The selection signal SELod is at a high level when the vertical shift pulse SV (3) is at a high level. Thereby, as described in FIG. 4 described above, the signal of the pixel PX in the third row is read out to the vertical signal line 22. The read timing pulse STV20 is shifted by three stages for each horizontal period TH until it is transmitted to the unit circuit 33 in the final stage of the vertical shift register 32. Thereby, in this embodiment, the signal of the pixel PX in the readout target row in the 1/3 thinning readout can be read out.

  In the horizontal period TH8, when the vertical shift pulse SV (vertical shift pulse SV (12), etc.) shifted by the reset timing pulses STV10, STV11, and STV12 is at a high level, the selection signal SELev is at a low level. For this reason, the photodiodes PD of the pixels PX in the 12th, 18th, 20th, 22nd and 24th rows are reset.

  Here, the read timing pulse STV20 is output so as to satisfy the conditions described in FIG. For example, the read timing pulse STV20 is output so that the exposure time TS is an odd number of horizontal periods TH. Therefore, the reset timing pulses STV10, STV11, and STV12 are output so as to satisfy the conditions of the output timing of the reset timing pulse STV10 described in FIG. Thereby, in this embodiment, the read operation (triangle in FIG. 5) and the reset operation (star in FIG. 5) can be performed in the same horizontal period TH.

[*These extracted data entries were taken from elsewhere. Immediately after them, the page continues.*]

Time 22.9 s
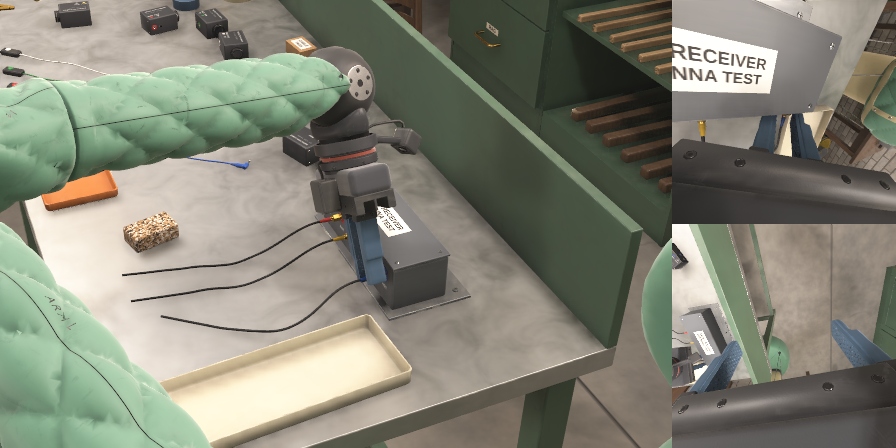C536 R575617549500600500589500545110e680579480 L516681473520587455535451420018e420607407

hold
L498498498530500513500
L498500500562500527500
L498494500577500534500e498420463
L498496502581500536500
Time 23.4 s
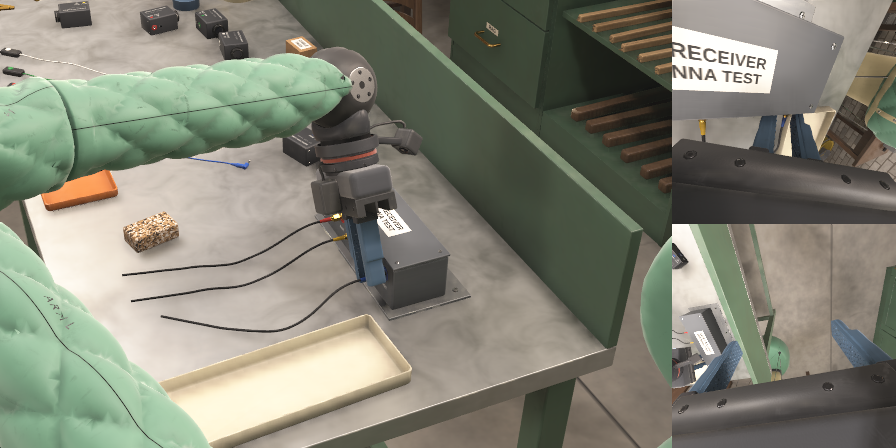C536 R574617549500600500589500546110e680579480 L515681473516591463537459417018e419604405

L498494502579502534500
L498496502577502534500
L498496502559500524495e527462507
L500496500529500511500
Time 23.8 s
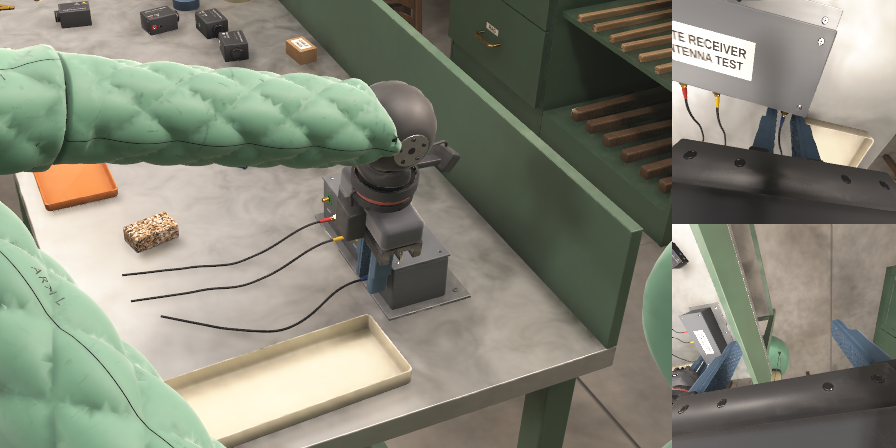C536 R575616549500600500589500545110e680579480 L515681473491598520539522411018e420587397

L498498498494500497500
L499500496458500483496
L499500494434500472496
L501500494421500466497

  In this embodiment, since the photodiode PD of the pixel PX in the row adjacent to the read target row is reset, the charge of the photodiode PD of the pixel PX in the row adjacent to the read target row is prevented from overflowing from the photodiode PD. it can. Thereby, in this embodiment, it is possible to prevent the charge of the photodiode PD of the pixel PX in the row to be skipped from leaking into the pixel in the readout target row (readout row) (blooming phenomenon), and the quality of the captured image Can be suppressed.

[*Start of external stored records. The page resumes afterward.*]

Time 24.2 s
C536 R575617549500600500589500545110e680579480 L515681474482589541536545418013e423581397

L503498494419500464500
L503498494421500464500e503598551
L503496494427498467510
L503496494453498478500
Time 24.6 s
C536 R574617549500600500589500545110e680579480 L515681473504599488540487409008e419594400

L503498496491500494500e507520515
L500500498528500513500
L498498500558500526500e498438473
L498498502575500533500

  Further, the reset count of the photodiode PD of the pixel PX in the row adjacent to the read target row is set to be smaller than the reset count of the photodiode PD of the pixel PX in the read target row. For this reason, in this embodiment, the number of rows in which the reset operation is performed in one horizontal period TH can be reduced as compared with the case where the same number of resets are performed in all the rows.

  This suppresses fluctuations in the power supply voltage when the horizontal period TH in which only the read operation is performed (horizontal period TH in which the reset operation is not performed) is shifted from the horizontal period TH in which the read operation and reset operation are performed. . For example, noise generated due to fluctuations in the power supply voltage causes a horizontal line pattern (electronic shutter flaw) on the shooting screen. In this embodiment, since fluctuations in the power supply voltage due to the presence / absence of the reset operation can be reduced, a read row in the horizontal period TH in which the read operation and the reset operation are performed, and a read row in the horizontal period TH in which the reset operation is not performed It is possible to suppress electronic shutter scratches that occur in the vicinity of the boundary.

  FIG. 6 shows an example of a camera configured using the imaging device 10 shown in FIG. The camera 100 is a digital camera, for example, and includes an imaging device 10, a photographing lens 110, a memory 120, a control unit 130, a storage medium 140, a monitor 150, and an operation unit 160. The photographing lens 110 forms an image of the subject on the light receiving surface of the imaging device 10. The control unit 130 is, for example, a microprocessor, and controls the operation of the camera 100 based on a program (not shown).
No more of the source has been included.